- Battle of Ashmyany: Part of the Lithuanian Civil War (1432–1438)
| Date | 8 December 1432 |
| Location | Ashmyany54°27′00″N 25°54′00″E﻿ / ﻿54.45000°N 25.90000°E |
| Result | Sigismund Kęstutaitis' victory |

Belligerents
- Švitrigaila's forces Russians Tatars: Sigismund's forces Samogitians Masurians

Commanders and leaders
- Švitrigaila Jurgis Gedgaudas Jurgis Lengvenaitis: Sigismund Kęstutaitis

Strength
- Several thousand: 20,000

Casualties and losses
- 10,000 killed 4,000 captured: Heavy

= Battle of Ashmyany =

1432 battle of the Lithuanian Civil War (1432–1438)

The Battle of Ashmyany or Ašmena (Ašmenos mūšis) was fought on 8 December 1432 at Ashmyany between the armies of Švitrigaila and Sigismund Kęstutaitis, two pretenders to the throne of the Grand Duchy of Lithuania during the Lithuanian Civil War (1432–1438).

== Battle ==
Švitrigaila with several thousand troops (estimated to total about 40,000) marched out of Polatsk, where he was staying, and took Minsk, Kreva, Ashmyany, and was preparing to attack Vilnius.
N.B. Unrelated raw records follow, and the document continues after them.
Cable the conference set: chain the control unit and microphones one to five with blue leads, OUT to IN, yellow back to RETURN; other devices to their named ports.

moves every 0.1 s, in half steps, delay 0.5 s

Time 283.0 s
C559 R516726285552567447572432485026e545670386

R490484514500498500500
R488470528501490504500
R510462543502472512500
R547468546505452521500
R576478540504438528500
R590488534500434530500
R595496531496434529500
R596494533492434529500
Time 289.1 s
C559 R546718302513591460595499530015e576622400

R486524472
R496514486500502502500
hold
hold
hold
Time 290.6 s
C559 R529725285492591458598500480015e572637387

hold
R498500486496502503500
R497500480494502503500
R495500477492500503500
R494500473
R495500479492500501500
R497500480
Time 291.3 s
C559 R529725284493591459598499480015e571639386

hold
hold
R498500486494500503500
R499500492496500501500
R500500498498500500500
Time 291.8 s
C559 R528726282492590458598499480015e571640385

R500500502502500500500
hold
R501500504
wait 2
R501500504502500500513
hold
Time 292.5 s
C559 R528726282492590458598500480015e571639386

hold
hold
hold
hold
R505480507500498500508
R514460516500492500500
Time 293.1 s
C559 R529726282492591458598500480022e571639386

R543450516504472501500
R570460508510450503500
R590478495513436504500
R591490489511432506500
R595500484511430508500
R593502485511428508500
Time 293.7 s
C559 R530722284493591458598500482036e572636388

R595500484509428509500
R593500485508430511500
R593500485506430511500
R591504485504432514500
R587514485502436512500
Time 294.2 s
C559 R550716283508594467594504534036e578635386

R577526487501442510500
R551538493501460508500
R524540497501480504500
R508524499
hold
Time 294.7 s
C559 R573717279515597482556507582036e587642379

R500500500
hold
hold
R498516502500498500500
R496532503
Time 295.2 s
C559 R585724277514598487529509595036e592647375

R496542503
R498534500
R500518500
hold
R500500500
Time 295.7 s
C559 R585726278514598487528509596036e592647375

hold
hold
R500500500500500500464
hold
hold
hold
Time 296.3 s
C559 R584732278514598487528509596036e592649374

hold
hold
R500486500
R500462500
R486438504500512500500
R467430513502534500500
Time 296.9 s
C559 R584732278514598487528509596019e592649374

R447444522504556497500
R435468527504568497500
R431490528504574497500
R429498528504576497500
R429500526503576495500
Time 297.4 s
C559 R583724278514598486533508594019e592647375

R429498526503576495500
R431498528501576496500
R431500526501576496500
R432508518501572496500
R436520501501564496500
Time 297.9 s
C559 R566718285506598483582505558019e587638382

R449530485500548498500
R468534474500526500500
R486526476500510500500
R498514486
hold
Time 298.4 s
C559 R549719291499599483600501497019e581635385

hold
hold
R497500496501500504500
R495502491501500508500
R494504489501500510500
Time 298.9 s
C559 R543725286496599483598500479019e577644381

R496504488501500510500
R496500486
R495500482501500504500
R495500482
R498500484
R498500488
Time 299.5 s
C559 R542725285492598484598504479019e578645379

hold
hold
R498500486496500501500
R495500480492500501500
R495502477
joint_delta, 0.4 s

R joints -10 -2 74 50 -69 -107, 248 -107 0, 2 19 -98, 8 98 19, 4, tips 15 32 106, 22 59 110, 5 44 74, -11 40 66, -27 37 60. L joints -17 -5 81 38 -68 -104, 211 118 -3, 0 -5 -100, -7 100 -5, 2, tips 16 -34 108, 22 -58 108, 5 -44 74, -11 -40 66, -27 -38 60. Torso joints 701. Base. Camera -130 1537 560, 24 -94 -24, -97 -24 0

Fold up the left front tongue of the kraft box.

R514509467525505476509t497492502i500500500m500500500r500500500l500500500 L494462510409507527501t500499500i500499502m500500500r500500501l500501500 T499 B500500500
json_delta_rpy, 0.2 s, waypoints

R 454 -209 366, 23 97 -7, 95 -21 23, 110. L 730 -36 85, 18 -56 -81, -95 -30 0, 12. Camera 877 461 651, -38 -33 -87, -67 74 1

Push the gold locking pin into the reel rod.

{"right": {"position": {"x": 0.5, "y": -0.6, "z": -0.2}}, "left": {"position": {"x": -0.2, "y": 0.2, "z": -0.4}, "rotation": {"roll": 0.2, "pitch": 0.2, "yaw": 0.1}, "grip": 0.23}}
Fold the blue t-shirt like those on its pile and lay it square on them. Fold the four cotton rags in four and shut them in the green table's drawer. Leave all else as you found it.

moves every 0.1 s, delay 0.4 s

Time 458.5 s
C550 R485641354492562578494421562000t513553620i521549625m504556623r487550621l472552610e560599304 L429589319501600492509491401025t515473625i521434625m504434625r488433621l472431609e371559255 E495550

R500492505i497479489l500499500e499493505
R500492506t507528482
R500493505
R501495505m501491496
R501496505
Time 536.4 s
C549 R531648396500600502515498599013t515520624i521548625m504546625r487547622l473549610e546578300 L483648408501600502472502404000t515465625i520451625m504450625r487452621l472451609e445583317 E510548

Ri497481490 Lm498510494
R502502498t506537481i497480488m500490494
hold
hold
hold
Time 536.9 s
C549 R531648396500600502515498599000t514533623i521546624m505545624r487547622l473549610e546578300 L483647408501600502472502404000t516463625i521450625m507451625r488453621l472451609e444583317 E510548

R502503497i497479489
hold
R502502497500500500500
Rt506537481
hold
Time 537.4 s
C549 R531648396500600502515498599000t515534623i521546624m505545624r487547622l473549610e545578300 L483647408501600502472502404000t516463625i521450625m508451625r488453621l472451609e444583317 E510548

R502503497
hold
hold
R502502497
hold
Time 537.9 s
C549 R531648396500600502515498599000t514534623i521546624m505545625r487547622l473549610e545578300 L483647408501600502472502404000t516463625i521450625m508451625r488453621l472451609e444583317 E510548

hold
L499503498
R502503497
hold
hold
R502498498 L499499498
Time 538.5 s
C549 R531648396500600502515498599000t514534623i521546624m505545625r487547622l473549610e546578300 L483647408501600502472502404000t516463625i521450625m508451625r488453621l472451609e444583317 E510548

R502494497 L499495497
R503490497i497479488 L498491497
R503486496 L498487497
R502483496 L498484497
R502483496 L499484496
Sigismund Kęstutaitis' Lithuanian and Samogitia army supported by Masurians from Drahichyn (estimated to total about 20,000) attacked Švitrigaila's Lithuanian and Russian troops supported by Tatars, led by Khan Sayid Ahmad I. Švitrigaila's Livonian Order allies did not arrive in time for the battle.

The battle lasted from morning until evening. At first, Sigismund's army was pushed by Švitrigaila's forces about 3 mi towards Vilna, but Sigismund Kęstutaitis towards the evening beat and struck back at Švitrigailos forces. Both sides suffered heavy losses. According to the Polish chronicler Jan Długosz, about 10,000 of Švitrigaila's men were killed and 4,000 were captured. Švitrigaila escaped to Polatsk. The former voivode of Vilnius Jonas Manvydas, Jurgis Lengvenaitis ruler of Mstsislaw, Duke Jurgis Gedgaudas and other commanders of his army were taken into captivity.

== Aftermath ==
Although Sigismund Kęstutaitis won the battle, his army was also weakened and so he could not pursue Švitrigaila and end the civil war. The Lithuanian Civil War (1431–1435) ended with the 1435 Battle of Wilkomierz during which Švitrigaila's army was dealt a final defeat.